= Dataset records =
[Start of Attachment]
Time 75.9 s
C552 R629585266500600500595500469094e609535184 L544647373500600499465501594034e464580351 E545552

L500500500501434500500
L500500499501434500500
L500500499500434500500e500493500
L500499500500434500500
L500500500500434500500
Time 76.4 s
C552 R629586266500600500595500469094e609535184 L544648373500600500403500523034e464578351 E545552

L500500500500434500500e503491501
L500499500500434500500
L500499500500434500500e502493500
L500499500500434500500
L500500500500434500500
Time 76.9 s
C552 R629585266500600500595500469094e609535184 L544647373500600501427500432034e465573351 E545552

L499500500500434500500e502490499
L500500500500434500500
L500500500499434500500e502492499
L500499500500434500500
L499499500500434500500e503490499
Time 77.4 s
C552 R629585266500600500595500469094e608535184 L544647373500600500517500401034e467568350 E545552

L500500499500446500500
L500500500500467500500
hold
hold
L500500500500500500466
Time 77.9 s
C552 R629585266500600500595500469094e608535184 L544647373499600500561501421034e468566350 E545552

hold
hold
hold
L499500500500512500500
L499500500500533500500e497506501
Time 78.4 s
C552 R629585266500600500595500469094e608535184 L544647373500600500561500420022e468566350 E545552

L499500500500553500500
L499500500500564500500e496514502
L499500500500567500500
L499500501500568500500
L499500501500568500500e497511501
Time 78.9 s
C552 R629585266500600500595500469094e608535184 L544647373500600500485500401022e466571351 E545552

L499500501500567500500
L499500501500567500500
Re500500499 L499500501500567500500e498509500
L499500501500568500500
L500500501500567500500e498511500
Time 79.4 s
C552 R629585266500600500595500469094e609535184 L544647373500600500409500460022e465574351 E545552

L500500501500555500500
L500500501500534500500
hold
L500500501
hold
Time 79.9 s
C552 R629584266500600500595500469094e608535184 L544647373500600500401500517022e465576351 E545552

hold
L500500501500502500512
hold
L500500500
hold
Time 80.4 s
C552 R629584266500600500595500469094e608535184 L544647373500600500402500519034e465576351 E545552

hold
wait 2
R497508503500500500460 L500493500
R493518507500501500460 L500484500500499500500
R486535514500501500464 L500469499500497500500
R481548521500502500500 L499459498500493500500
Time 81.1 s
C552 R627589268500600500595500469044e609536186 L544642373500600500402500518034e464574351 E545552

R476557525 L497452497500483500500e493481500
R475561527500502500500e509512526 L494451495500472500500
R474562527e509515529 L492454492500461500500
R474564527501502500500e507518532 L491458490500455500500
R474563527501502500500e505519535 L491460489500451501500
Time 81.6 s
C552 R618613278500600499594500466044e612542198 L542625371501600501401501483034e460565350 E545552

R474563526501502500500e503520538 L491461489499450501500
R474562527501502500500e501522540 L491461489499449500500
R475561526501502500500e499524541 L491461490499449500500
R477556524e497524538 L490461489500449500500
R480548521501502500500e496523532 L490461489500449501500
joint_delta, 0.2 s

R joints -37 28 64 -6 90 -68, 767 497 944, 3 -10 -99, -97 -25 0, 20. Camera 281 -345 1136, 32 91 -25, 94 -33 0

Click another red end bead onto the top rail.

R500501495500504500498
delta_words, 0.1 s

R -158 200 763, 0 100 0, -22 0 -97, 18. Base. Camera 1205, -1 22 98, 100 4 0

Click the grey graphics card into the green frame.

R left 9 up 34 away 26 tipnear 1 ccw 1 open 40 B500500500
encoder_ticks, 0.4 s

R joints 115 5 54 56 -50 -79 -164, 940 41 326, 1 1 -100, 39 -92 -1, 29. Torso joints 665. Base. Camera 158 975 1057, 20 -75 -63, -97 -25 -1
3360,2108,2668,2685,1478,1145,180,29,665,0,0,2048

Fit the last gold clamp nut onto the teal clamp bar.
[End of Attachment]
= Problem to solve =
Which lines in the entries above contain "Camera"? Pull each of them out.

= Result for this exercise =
R joints -37 28 64 -6 90 -68, 767 497 944, 3 -10 -99, -97 -25 0, 20. Camera 281 -345 1136, 32 91 -25, 94 -33 0
R -158 200 763, 0 100 0, -22 0 -97, 18. Base. Camera 1205, -1 22 98, 100 4 0
R joints 115 5 54 56 -50 -79 -164, 940 41 326, 1 1 -100, 39 -92 -1, 29. Torso joints 665. Base. Camera 158 975 1057, 20 -75 -63, -97 -25 -1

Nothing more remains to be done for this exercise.